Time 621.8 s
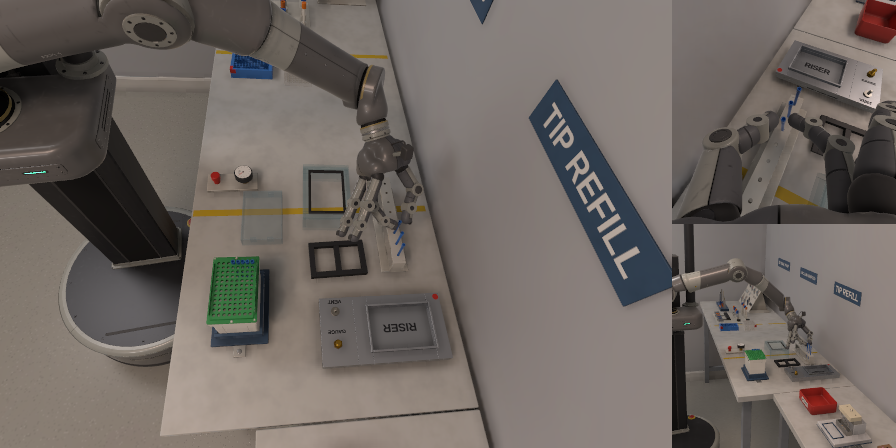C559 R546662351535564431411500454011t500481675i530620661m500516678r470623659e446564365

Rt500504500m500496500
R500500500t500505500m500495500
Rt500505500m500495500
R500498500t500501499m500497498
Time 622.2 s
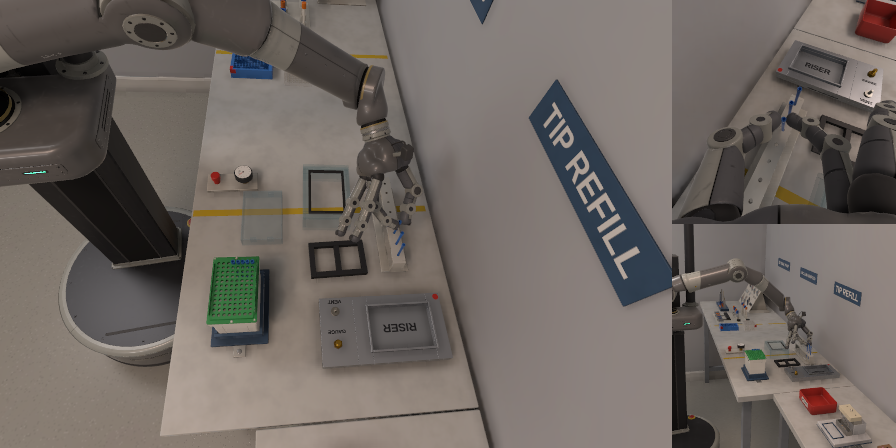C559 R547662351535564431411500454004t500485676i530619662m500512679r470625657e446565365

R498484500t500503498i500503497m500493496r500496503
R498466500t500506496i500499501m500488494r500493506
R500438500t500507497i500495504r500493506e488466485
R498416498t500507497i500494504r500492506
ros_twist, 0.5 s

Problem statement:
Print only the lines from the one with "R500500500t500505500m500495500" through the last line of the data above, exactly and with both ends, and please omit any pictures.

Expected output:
R500500500t500505500m500495500
Rt500505500m500495500
R500498500t500501499m500497498
Time 622.2 s
C559 R547662351535564431411500454004t500485676i530619662m500512679r470625657e446565365

R498484500t500503498i500503497m500493496r500496503
R498466500t500506496i500499501m500488494r500493506
R500438500t500507497i500495504r500493506e488466485
R498416498t500507497i500494504r500492506
ros_twist, 0.5 s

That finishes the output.